This is a fork of Nvidia's RTXDI repo, to which I've added several experimental features, focused on implementing global illumination using virtual lights. The main features added are:
ReSTIR Geometry Sampling Global Illumination, or GSGI, is a global illumination technique which randomly samples points on geometry in the scene, creates virtual lights representing diffuse reflected radiance from those points, and then feeds those lights into the ReSTIR DI algorithm.
A more thorough description of how GSGI works can be found in this blog post.
ReSTIR Photon Mapping Global Illumination, or PMGI, is a global illumination technique which maps photons from lights in the scene, and creates virtual lights at the points they hit. Those virtual lights are then fed into the ReSTIR DI algorithm.
A blog post will be added in the future describing PMGI in more detail.
ReGIR is an exsiting technique (implemented in RTXDI) which improves the quality of initial samples used by ReSTIR by presampling lights for cells arranged in a grid structure. Directional ReGIR modifies this by storing samples within those cells according to the direction of the light source. This allows the initial samples to be chosen based on the BRDF of each pixel, with the goal of increasing the quality of initial samples, particularly for specular lighting.

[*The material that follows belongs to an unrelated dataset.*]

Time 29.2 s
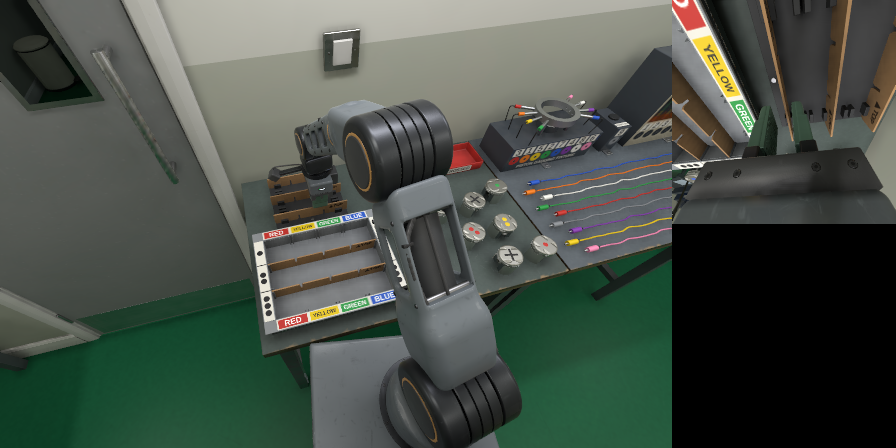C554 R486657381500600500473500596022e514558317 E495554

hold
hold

A blog post will be added describing Directional ReGIR in more detail in the future.
Version 2.2.0.
RTX Dynamic Illumination is a framework that facilitates the implementations of efficient direct light sampling in real-time renderers. It is based on the ReSTIR algorithm published in the paper called "Spatiotemporal reservoir resampling for real-time ray tracing with dynamic direct lighting" by B. Bitterli et al.
Starting with version 2.0, RTXDI also includes ReSTIR GI functionality, which allows applications to apply importance resampling to indirect illumination rendered using path tracing. For more information about the indirect illumination algorithm, see the paper called "ReSTIR GI: Path Resampling for Real-Time Path Tracing" by Y. Ouyang et al. The feature is described in more detail in this document.

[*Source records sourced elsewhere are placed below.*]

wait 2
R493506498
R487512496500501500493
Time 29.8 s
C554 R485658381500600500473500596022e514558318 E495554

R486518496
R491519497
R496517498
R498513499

For more information about RTXDI, see the NVIDIA Developer Page.
rtxdi-runtime is a submodule that contains the integrable runtime sources that are meant to be included in the application build:
rtxdi-runtime/include/rtxdihas the include files, both for host code and for shadersrtxdi-runtime/include/rtxdi/DIResamplingFunctions.hlsliandrtxdi-runtime/include/rtxdi/GIResamplingFunctions.hlsliare the main shader includes that contain the resampling implementationsrtxdi-runtime/srchas the host code with various utility functions for setting up the parameters and resources for resampling
src contains the sample application host code.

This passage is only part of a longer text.